The English Language in the 18th Century In keeping with the spirit of the Age of Reason, the movement in language in the eighteenth century was toward greater regulation of expression and greater precision in word usage and pronunciation. By the beginning of the century there had already grown up among those in fashionable society a disdain for the extravagant flourishes and conceits of seventeenth-century speech; emphasis came to be placed on refined, polite discourse based on "common sense". Those caught in the surge toward refinement - among them Swift, Steele, Addison, Johnson, and Lord Chesterfield - tended to disparage what they called "cant" or "low speech" with an assurance in the rightness of their judgements which today strikes us as immodest. However, these arbiters of language realised, as did many of their time, that the English language was in a muddle that the disputes over grammar of the previous centuries had failed to solve: words still had widely variant meanings, spellings, and pronunciations, and the general instability of the language was a barrier to clear communication. In the mishandling of the language the educated and well to do seem to have been as guilty as any. Defoe complained in one of his works that "gentlemen of fortunes and families . . . can hardly write their own names" and when they can write they "can't spell their mother tongue". A favourite point made by satirists of the day was that the one member of a great household most likely to read and write the King's English was either the butler or the serving woman.
The urge to bring the language more into accord with Natural Law is evident in hundreds of projects typified by this statement of Lord Chesterfield's published in The World in 1754, a year before the appearance of Johnson's Dictionary:
It must be owned that our language is, at present, in a state of anarchy, and hitherto, perhaps, it may not have been the worse for it.
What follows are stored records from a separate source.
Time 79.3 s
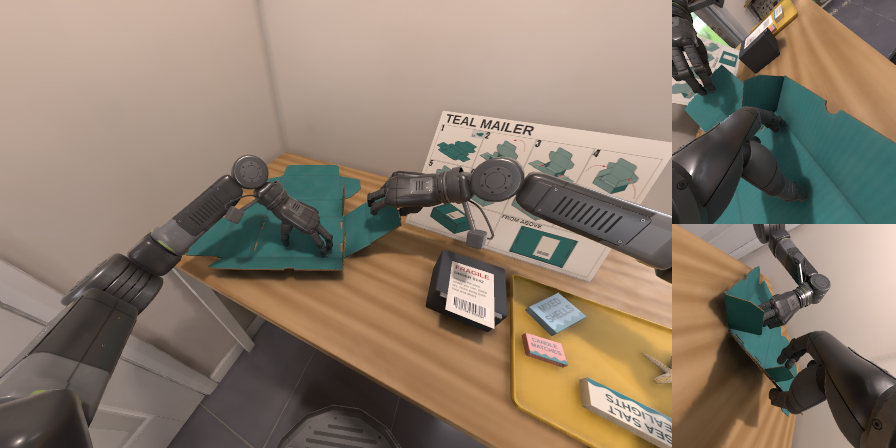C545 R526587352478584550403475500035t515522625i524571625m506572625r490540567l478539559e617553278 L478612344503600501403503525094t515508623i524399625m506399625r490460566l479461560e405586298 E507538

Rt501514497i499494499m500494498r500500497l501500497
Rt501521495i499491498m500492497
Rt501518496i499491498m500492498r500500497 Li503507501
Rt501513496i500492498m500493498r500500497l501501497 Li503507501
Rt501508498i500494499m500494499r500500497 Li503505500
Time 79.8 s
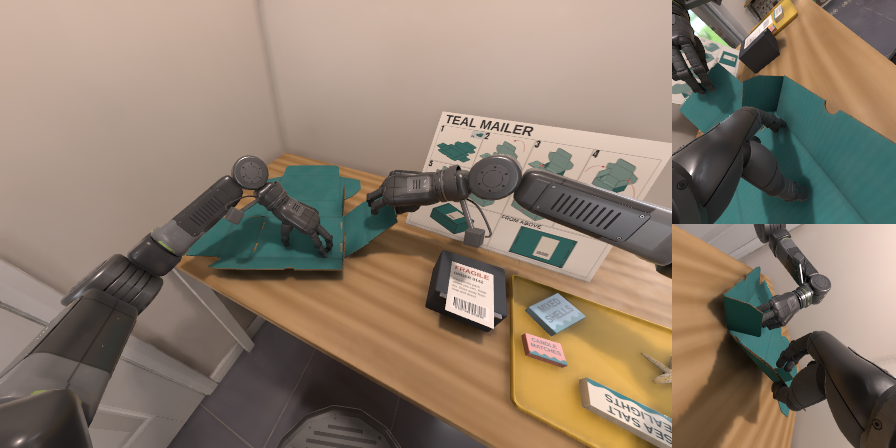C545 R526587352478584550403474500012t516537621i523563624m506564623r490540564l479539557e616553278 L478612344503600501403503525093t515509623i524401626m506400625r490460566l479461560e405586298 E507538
During our free and open trade, many words and expressions have been imported, adopted, and naturalised from other languages, which have greatly enriched our own . . . The time for discrimination seems to be now come. Toleration, adoption, and naturalisation have run their lengths. Good order and authority are now necessary. But where shall we find them, and at the same time, the obedience due to them? We must have recourse to the old Roman expedient in times of confusion, and choose a dictator. Upon this principle, I give my vote for Mr. Johnson to fill that great and arduous post . . ."
Johnson's ponderous two-volume Dictionary, great achievement though it was, offered only a partial solution to the problems of normalising the language, and before the century ended there were many other attempts. The efforts at standardisation spilled over into literary texts. One mid-eighteenth-century editor announced that Shakespeare's works were an "unweeded Garden grown to Seed", and confidently set about the cultivation and pruning he thought necessary. Another over-earnest reformer named Bentley tackled Milton's poetry, and got for his pains Pope's ridicule for being a scribbler "whose unwearied pains / Made Horace dull, and humbled Milton's strains". If there was widespread agreement that the English language needed polishing, there was little agreement about how it should be done, and the controversy continued throughout the century.
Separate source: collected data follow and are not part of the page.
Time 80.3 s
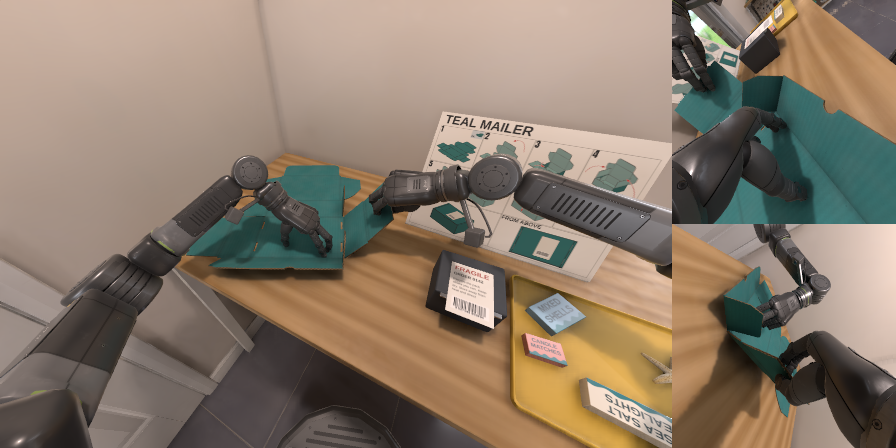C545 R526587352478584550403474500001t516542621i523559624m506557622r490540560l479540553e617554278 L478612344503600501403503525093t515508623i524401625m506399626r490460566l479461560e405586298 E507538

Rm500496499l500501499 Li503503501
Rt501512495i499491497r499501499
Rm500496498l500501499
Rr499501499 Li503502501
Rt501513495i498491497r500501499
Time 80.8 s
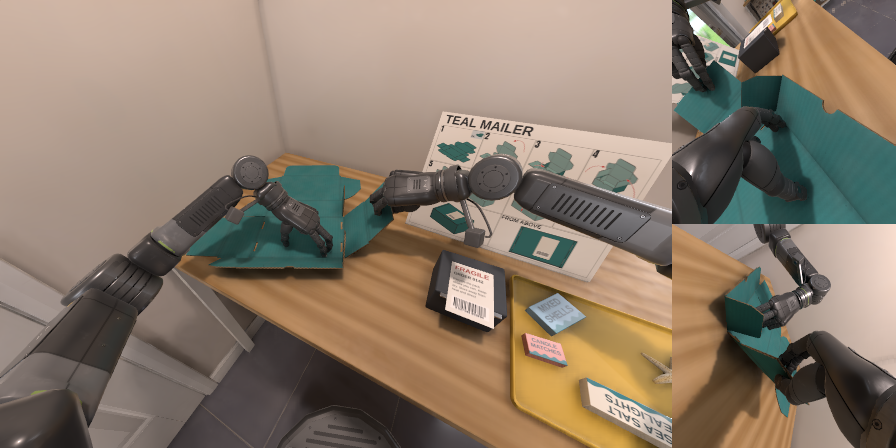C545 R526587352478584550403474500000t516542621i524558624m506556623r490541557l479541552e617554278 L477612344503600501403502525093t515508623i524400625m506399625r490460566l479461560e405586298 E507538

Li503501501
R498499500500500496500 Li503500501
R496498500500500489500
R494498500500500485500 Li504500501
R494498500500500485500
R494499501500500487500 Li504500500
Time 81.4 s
One characteristic of the many arguments for purification of English was a sort of intellectual elitism that rejected the living language of the mob (the word mob is itself an eighteenth-century coinage used by those who wished to emphasise their social exclusivity). The more commons words of Anglo-Saxon derivation were frowned upon as low, slangy, or imprecise, and in their place many Latinisms were substituted, largely because words derived from Latin were supported by the "authority" of classical writers, and also because they were suited for expressing the abstractions that dominated eighteenth-century thinking.
While neo-classicism did much to tone down the bizarre and freakish aspects of seventeenth-century speech, it did not, in spite of its insistence on rules and rigidity, stamp out the rich variety which makes English a vital instrument of communication. Although both Johnson and Swift objected to the use of such words as hubug, prig, doodle, bamboozle, fib, bully, fop, banter, stingy, fun, prude, they continued in use then as they are today, evidence of the fact that people, not grammar books or dictionaries, make and perpetuate language.